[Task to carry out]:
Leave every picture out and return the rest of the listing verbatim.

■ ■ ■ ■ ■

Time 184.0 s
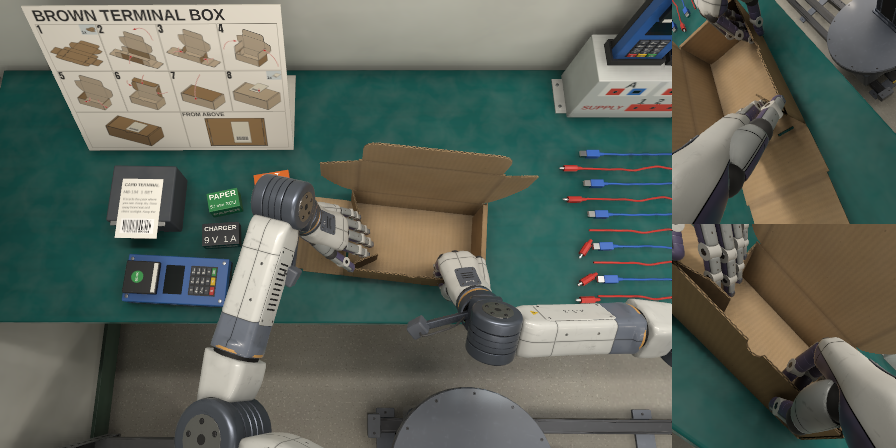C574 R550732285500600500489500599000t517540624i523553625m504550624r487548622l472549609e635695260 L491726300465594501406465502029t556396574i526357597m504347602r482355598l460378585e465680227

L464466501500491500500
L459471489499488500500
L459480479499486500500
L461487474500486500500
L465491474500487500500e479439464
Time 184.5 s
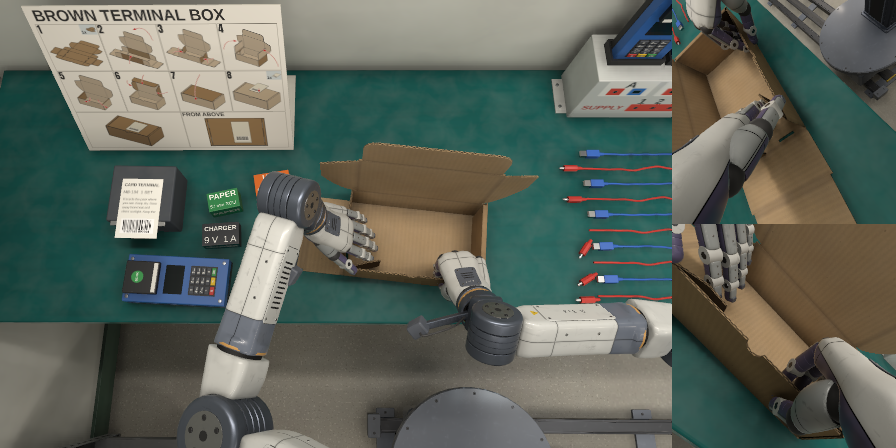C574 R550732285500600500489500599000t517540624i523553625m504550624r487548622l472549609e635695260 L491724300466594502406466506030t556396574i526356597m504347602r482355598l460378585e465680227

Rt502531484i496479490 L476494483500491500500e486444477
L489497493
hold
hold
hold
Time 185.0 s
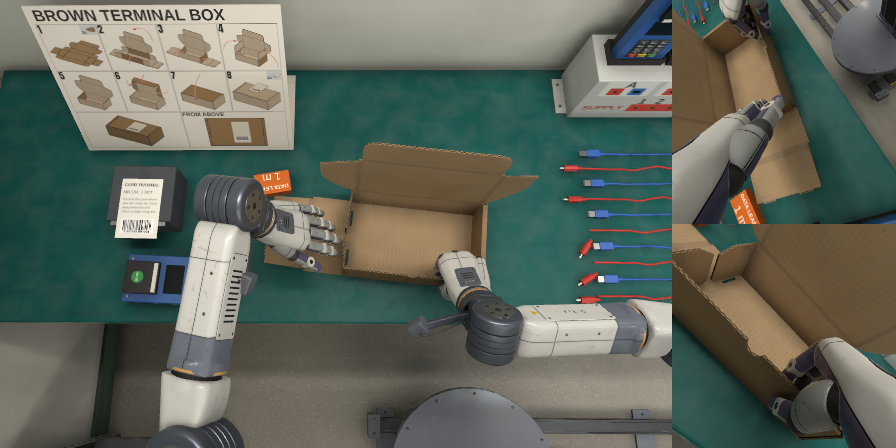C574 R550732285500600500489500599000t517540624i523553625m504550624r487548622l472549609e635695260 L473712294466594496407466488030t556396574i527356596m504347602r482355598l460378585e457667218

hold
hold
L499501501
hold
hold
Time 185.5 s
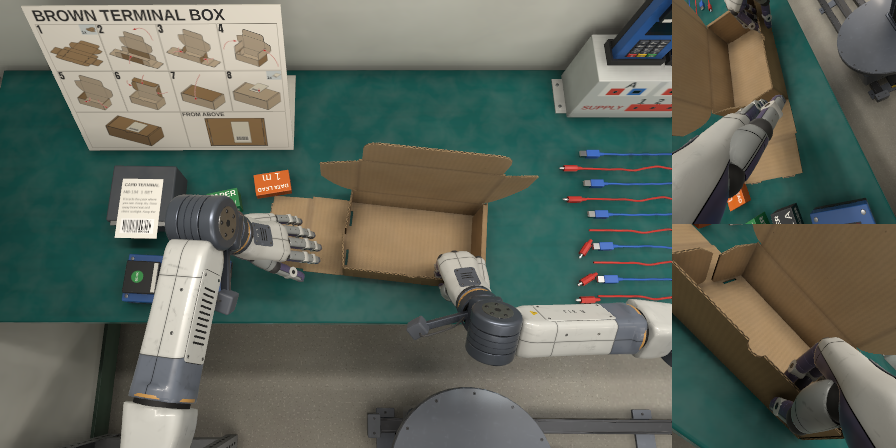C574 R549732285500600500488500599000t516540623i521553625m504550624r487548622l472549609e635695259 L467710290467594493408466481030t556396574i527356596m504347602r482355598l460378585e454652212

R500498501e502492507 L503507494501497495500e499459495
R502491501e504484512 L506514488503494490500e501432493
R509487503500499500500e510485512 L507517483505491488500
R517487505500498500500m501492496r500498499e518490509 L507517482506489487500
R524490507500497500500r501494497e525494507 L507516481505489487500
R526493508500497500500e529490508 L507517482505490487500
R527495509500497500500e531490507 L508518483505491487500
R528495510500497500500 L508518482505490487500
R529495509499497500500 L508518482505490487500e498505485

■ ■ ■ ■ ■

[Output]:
Time 184.0 s
C574 R550732285500600500489500599000t517540624i523553625m504550624r487548622l472549609e635695260 L491726300465594501406465502029t556396574i526357597m504347602r482355598l460378585e465680227

L464466501500491500500
L459471489499488500500
L459480479499486500500
L461487474500486500500
L465491474500487500500e479439464
Time 184.5 s
C574 R550732285500600500489500599000t517540624i523553625m504550624r487548622l472549609e635695260 L491724300466594502406466506030t556396574i526356597m504347602r482355598l460378585e465680227

Rt502531484i496479490 L476494483500491500500e486444477
L489497493
hold
hold
hold
Time 185.0 s
C574 R550732285500600500489500599000t517540624i523553625m504550624r487548622l472549609e635695260 L473712294466594496407466488030t556396574i527356596m504347602r482355598l460378585e457667218

hold
hold
L499501501
hold
hold
Time 185.5 s
C574 R549732285500600500488500599000t516540623i521553625m504550624r487548622l472549609e635695259 L467710290467594493408466481030t556396574i527356596m504347602r482355598l460378585e454652212

R500498501e502492507 L503507494501497495500e499459495
R502491501e504484512 L506514488503494490500e501432493
R509487503500499500500e510485512 L507517483505491488500
R517487505500498500500m501492496r500498499e518490509 L507517482506489487500
R524490507500497500500r501494497e525494507 L507516481505489487500
R526493508500497500500e529490508 L507517482505490487500
R527495509500497500500e531490507 L508518483505491487500
R528495510500497500500 L508518482505490487500
R529495509499497500500 L508518482505490487500e498505485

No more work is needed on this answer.